Singleton Design Pattern and Inheritance

Matt Berther bio photo By Matt Berther Comment

Implementing the singleton pattern when you are using a single class is trivial using C#. The following chunk of code will accomplish that in a thread-safe manner.

class MySingleton
{
    private static MySingleton instance = new MySingleton();
    public static MySingleton Instance { get { return instance; } }
}

What happens though when you want to use singletons with inheritance (ie: each subclass needs to be a singleton as well)? This was the best I could come up with.

using System;
using System.Reflection;

abstract class MySingleton
{
  private static MySingleton instance = null;
  private static readonly object padlock = new object();

  public static MySingleton GetInstance()
  {
    lock (padlock)
    {
        if (instance == null)
            SetInstance(typeof(ChildSingleton));

        return instance;
    }
  }

  public static void SetInstance(MySingleton instance)
  {
    lock (padlock)
    {
        MySingleton.instance = instance;
    }
  }

  public static void SetInstance(Type type)
  {
    if (type.IsSubclassOf(typeof(MySingleton)))
    {
        MethodInfo register = type.GetMethod("Register", BindingFlags.Public | BindingFlags.Static);
        if (register == null)
            throw new InvalidOperationException("Instance must have a static Register method.");

        register.Invoke(null, null);
    }
  }

  public virtual string Info { get { return this.GetType().FullName; } }
}

class ChildSingleton : MySingleton
{
  private static ChildSingleton instance = new ChildSingleton();

  private ChildSingleton()
  {
  }

  public static void Register()
  {
    MySingleton.SetInstance(instance);
  }
}

class OtherSingleton : MySingleton
{
  private static OtherSingleton instance = new OtherSingleton();
  private OtherSingleton()
  {
  }

  public static void Register()
  {
    MySingleton.SetInstance(instance);
  }
}

class EntryPoint
{
  public static void Main(string[] args)
  {
    MySingleton singleton = MySingleton.GetInstance();
    Console.WriteLine(singleton.Info);

    MySingleton.SetInstance(typeof(OtherSingleton));
    singleton = MySingleton.GetInstance();
    Console.WriteLine(singleton.Info);
  }
}

I'm using this pattern for a project that I have going where resource items can be stored in either a database or on the filesystem. While developing, I would prefer to not have to go through the hoops of updating the database everytime I make a small change to a resource item.

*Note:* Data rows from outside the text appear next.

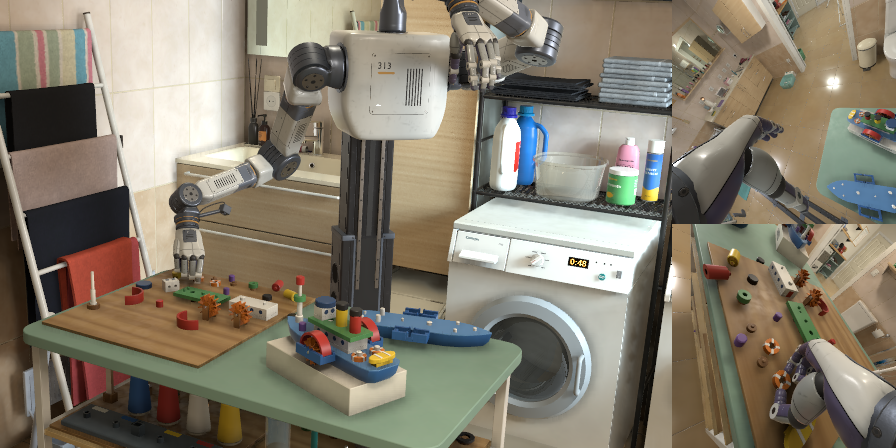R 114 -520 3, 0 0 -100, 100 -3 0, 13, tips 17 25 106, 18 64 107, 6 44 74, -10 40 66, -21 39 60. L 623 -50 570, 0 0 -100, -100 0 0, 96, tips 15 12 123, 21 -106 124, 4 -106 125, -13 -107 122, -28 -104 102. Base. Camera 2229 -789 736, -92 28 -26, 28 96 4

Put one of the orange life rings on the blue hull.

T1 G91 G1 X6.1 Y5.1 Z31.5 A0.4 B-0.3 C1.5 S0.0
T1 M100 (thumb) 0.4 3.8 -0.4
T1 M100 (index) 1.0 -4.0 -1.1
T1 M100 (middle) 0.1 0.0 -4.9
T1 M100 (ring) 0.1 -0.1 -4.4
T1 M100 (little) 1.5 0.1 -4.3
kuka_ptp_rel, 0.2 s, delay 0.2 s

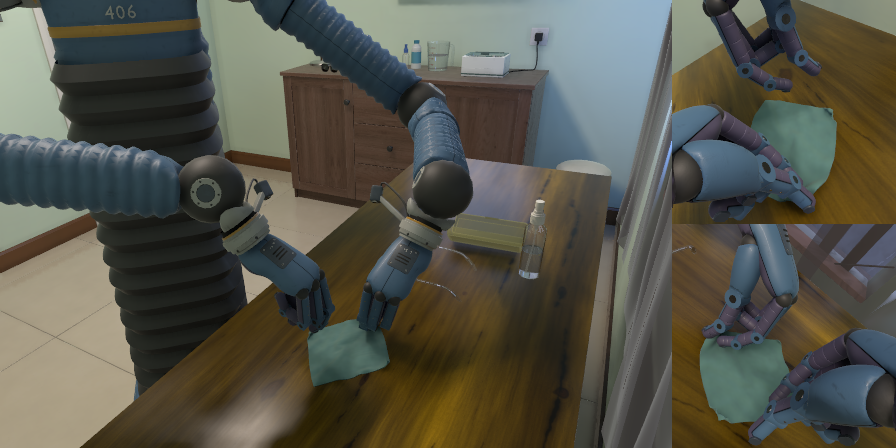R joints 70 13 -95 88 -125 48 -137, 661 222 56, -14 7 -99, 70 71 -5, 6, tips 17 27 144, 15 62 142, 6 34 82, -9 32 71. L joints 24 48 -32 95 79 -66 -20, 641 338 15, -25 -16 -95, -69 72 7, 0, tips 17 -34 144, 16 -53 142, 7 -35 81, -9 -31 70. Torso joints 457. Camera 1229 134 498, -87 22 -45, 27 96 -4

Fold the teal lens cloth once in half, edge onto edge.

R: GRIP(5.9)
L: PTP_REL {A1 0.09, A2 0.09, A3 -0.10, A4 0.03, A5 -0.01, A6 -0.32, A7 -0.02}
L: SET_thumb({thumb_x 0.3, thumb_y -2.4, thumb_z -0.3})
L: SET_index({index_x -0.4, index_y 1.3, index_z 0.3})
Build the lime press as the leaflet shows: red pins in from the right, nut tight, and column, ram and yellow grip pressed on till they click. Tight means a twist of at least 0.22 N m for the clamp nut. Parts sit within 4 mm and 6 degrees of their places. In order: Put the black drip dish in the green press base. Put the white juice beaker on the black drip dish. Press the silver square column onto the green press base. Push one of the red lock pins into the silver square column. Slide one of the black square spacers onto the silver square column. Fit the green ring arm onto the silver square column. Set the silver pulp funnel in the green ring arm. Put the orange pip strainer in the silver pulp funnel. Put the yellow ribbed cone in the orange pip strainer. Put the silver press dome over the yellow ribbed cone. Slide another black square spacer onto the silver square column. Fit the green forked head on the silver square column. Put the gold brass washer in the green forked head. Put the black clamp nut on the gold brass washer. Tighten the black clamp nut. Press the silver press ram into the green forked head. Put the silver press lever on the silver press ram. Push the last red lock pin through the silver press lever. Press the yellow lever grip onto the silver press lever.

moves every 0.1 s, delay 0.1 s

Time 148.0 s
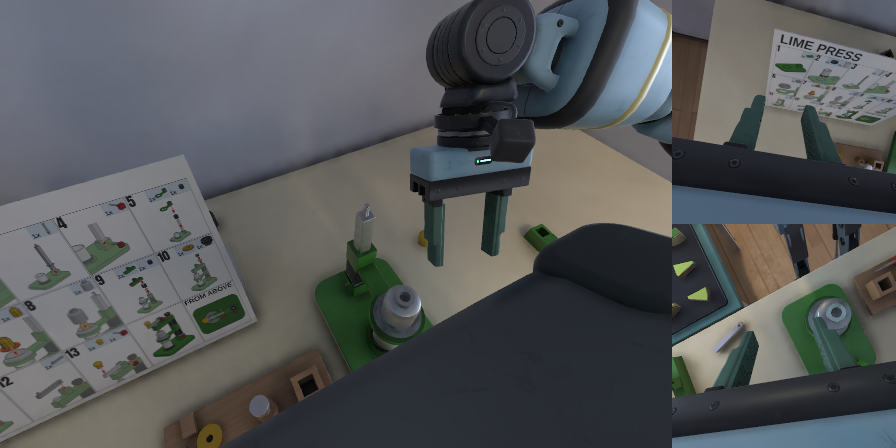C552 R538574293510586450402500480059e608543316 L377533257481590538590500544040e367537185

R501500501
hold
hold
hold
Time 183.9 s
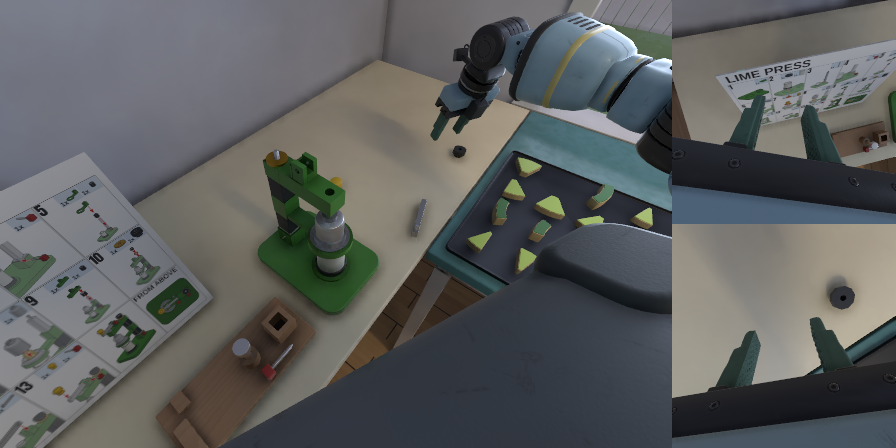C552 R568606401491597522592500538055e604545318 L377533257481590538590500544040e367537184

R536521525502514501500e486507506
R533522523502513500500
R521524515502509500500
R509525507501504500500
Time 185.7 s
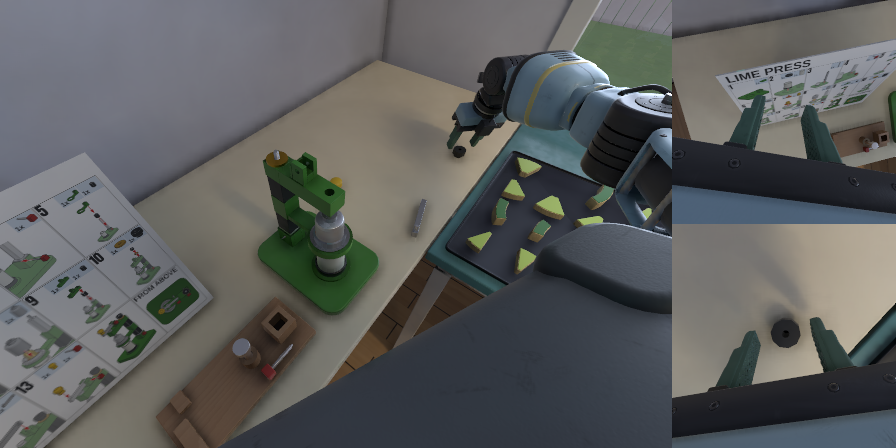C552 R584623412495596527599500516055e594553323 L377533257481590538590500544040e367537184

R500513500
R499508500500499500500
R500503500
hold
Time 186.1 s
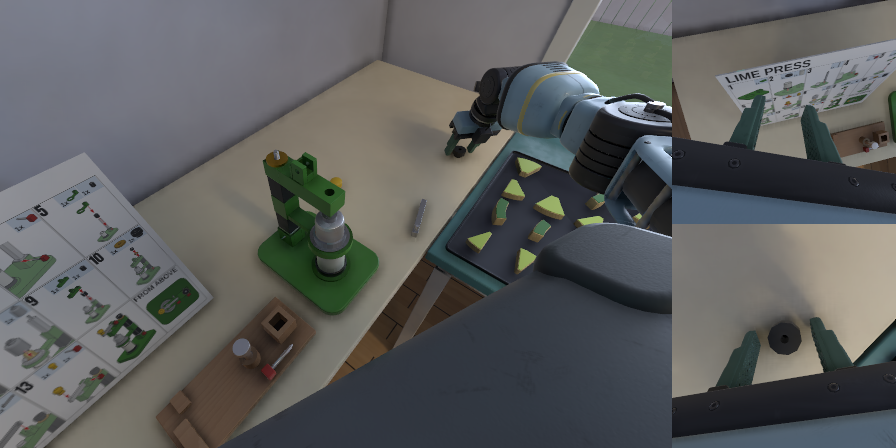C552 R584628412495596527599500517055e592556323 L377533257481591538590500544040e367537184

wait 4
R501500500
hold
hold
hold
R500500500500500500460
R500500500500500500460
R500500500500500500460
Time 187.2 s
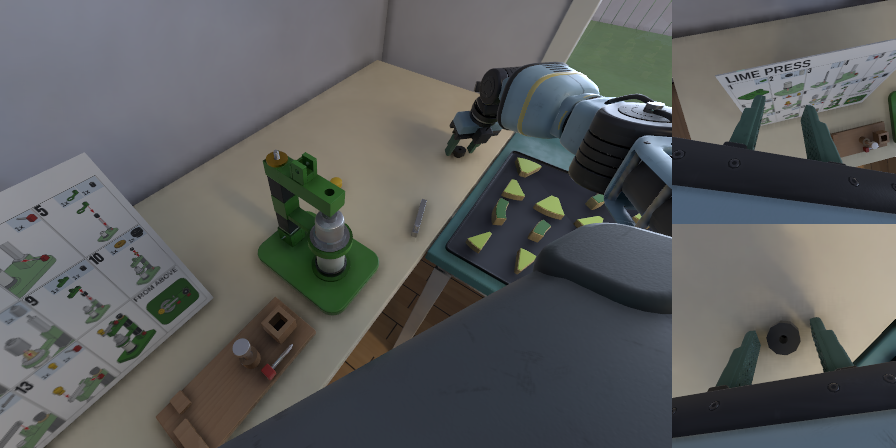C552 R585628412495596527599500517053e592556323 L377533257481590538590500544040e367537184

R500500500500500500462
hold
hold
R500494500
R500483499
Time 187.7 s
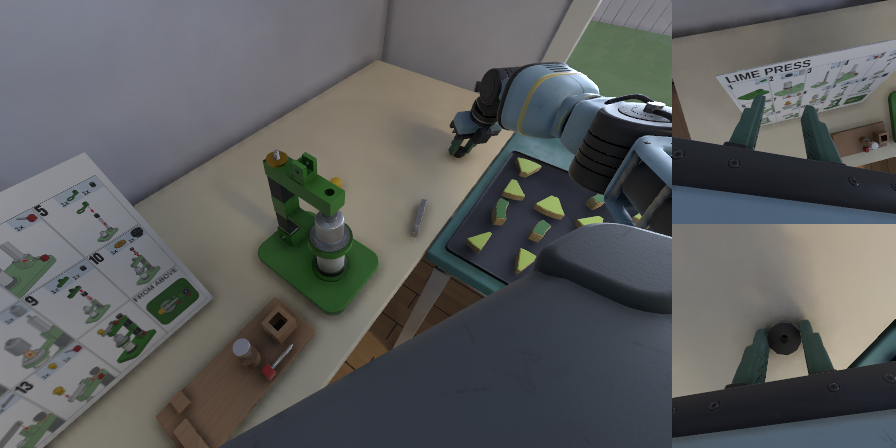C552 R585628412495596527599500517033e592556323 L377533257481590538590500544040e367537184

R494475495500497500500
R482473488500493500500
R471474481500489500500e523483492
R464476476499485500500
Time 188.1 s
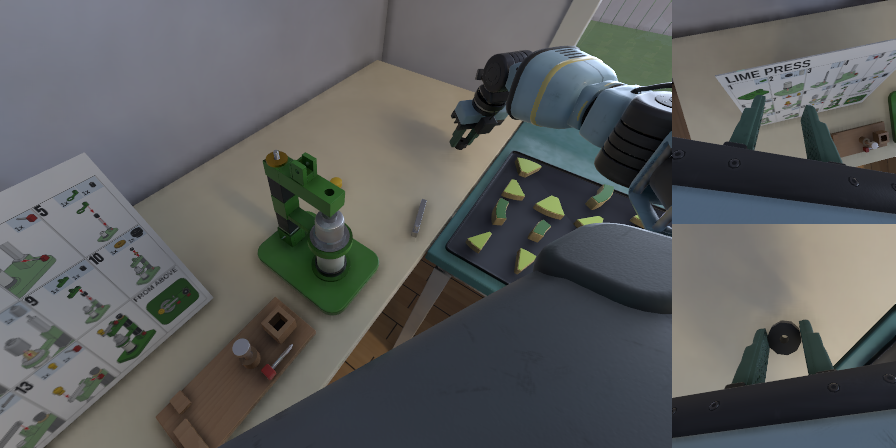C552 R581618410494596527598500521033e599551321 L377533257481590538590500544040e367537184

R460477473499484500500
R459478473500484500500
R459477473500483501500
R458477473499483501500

So, while developing, I would use the SetInstance method to initialize the singleton instance to a Type that can read from the file system. Once Im done, I change it back to initialize the singleton instance that can read from the database.

The only thing that kind of bugs me about this is the dependency of the Register method on the derived singletons, but I dont see any other way to do this. Is there a better way? I'd be glad to hear peoples thoughts on this.